Tribunal Administratif de Grenoble — Décision N° TA38-2404294

lundi 15 juillet 2024

JuridictionTribunal Administratif de Grenoble
SectionTribunal Administratif de Grenoble
N° DossierTA38-2404294
TypeDécision
RecoursExcès de pouvoir
PublicationC
FormationJuge des référés 1
Avocat requérantHUARD

Texte intégral

Vu la procédure suivante :

Par une requête, enregistrée le 17 juin 2024, Mme A, représentée par Me Huard, demande au tribunal :

1°) de lui accorder à titre provisoire l'aide juridictionnelle ;

2°) d'annuler l'arrêté du 6 juin 2024 par lequel la préfète du Rhône a décidé son transfert aux autorités allemandes en vue de l'examen de sa demande d'asile ;

3°) d'enjoindre à la préfète du Rhône d'enregistrer sa demande d'asile en procédure normale ;

4°) de mettre à la charge de l'État la somme de 1 200 euros sur le fondement des articles L. 761-1 du code de justice administrative et 37 de la loi du 10 juillet 1991.

Elle soutient que :

l'arrêté attaqué est insuffisamment motivé ;

il n'est pas justifié de l'existence d'un accord de reprise en charge par les autorités allemandes ;

il méconnaît l'article 7 du règlement (UE) n° 604/2013 ; il a été fait application de l'article 12 de manière prioritaire à la présence de membres de sa famille en France ;

il méconnaît l'article 26 du règlement (UE) n° 604/2013 ; il ne mentionne pas les délais dans lesquels elle peut être éloignée ;

il méconnaît les articles 4 du règlement UE n° 604/2013 et l'article 29 du règlement (UE) n° 603/2013 ; les informations préalables à la prise d'empreintes et le résultat de la consultation du fichier Eurodac ne lui ont pas été transmises ; elle ne peut pas faire procéder à une rectification du fichier Eurodac si nécessaire ;

il méconnaît le caractère contradictoire de la procédure ; la demande de reprise en charge adressée aux autorités allemandes devait reprendre ses déclarations et l'arrêté attaqué devait les mentionner et viser le fondement légal adéquat ;

la notification de l'arrêté attaqué ne précise pas les informations sur les personnes ou les entités susceptibles de fournir une assistance juridique ;

l'arrêté attaqué méconnaît l'article 5 du règlement UE n° 604/2013 ; elle n'a pas été informée de son droit à consulter en préfecture le résumé de l'entretien individuel et il ne lui en pas été remis copie ;

l'arrêté attaqué méconnaît le paragraphe 5 de l'article 5 du règlement UE n° 604/2013 ; l'entretien n'a pas été mené par une personne qualifiée ;

la préfète du Rhône doit communiquer l'intégralité de son dossier préfectoral ; un refus de communication méconnaitrait l'article 4 du règlement UE n° 604/2013 ;

l'arrêté attaqué méconnaît l'article 8 de la convention européenne de sauvegarde des droits de l'homme et des libertés fondamentales ; il la sépare de sa sœur de son cousin présents sur le territoire français et qui constituent sa seule famille ; elle parle couramment français et n'aura aucune difficulté à s'insérer dans la société française ; elle est investie auprès d'une association ;

il est entaché d'une erreur manifeste d'appréciation à ne pas avoir fait application de la clause discrétionnaire prévue à l'article 17 du règlement UE n° 604/2013 ; elle a une sœur et un cousin présents sur le territoire français sous couvert d'une carte de résident.

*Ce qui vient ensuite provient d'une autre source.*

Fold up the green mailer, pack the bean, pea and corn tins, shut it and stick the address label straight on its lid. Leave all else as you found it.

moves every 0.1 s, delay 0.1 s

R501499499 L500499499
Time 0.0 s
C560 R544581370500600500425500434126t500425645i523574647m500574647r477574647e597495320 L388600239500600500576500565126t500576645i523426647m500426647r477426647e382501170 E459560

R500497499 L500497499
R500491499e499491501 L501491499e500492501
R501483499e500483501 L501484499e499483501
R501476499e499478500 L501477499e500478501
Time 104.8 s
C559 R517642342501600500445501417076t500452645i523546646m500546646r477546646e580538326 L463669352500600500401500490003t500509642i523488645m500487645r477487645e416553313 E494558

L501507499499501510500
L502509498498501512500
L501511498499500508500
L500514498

Par un mémoire en défense, enregistré le 27 juin 2024, la préfète du Rhône conclut au rejet de la requête.

Elle fait valoir que les moyens soulevés par Mme A ne sont pas fondés.

Vu les autres pièces du dossier.

Vu :

la convention européenne de sauvegarde des droits de l'homme et des libertés fondamentales ;

le règlement UE n°603/2013 du 26 juin 2013 du Parlement européen et du Conseil ;

le règlement UE n°604/2013 du 26 juin 2013 du Parlement européen et du Conseil ;

le code de l'entrée et du séjour des étrangers et du droit d'asile ;

la loi n° 91-647 du 10 juillet 1991 relative à l'aide juridique ;

le code de justice administrative.

Le président du tribunal a désigné M. Thierry, vice-président, pour statuer sur les litiges visés à l'article L. 572-5 du code de l'entrée et du séjour des étrangers et du droit d'asile.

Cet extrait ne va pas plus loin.